VMB graduated in Biology at the Univ. of Lisbon (1994) and did his doctoral studies at the Inst. Pasteur in Paris, obtaining a Ph.D. in Immunology from the Université Pierre et Marie Curie (2001). He then moved to The Rockefeller University in New York, first as a Postdoc and then as a Research Associate. He returned to Portugal in 2008 to launch his group at the Instituto Gulbenkian de Ciência. He then obtained an Associate Researcher position (IF 2015) and moved to CEDOC (Universidade Nova), where he stayed until 2022.

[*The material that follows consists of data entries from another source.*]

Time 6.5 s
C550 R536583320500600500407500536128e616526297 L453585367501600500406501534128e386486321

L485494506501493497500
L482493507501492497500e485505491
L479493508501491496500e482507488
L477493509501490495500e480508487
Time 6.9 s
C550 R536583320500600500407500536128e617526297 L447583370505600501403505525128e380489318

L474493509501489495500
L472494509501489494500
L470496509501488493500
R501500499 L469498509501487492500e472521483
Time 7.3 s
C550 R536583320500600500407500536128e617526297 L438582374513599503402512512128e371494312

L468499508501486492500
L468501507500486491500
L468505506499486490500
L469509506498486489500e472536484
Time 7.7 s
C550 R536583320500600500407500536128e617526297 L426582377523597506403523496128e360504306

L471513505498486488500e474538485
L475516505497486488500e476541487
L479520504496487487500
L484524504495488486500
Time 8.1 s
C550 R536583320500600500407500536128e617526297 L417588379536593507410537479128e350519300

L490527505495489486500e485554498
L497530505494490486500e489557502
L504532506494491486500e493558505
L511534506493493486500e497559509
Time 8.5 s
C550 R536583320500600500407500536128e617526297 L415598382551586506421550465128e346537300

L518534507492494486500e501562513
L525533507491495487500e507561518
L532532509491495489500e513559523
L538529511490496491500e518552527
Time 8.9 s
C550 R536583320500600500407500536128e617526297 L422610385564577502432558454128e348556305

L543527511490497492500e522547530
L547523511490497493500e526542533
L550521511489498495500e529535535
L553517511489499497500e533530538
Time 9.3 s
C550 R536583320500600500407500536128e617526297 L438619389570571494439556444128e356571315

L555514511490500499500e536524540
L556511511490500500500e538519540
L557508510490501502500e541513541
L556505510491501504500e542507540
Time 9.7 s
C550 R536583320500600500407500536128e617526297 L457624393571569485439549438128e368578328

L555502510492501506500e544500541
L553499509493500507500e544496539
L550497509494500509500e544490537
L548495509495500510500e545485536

Since his days as a graduate student, VMB has worked on two hallmarks of B cell molecular biology: the allelic exclusion of antigen receptor genes and the molecular mechanisms of antibody formation. This has allowed him to make key contributions to understanding the regulation of Activation-Induced Deaminase (AID), the editor of immunoglobulin genes, and the process of V(D)J recombination. More recently, he has developed a genome-wide approach to study monoallelic expression and has been exploring the parallels between the natural processes of gene editing in mammals and CRISPR-based gene editing.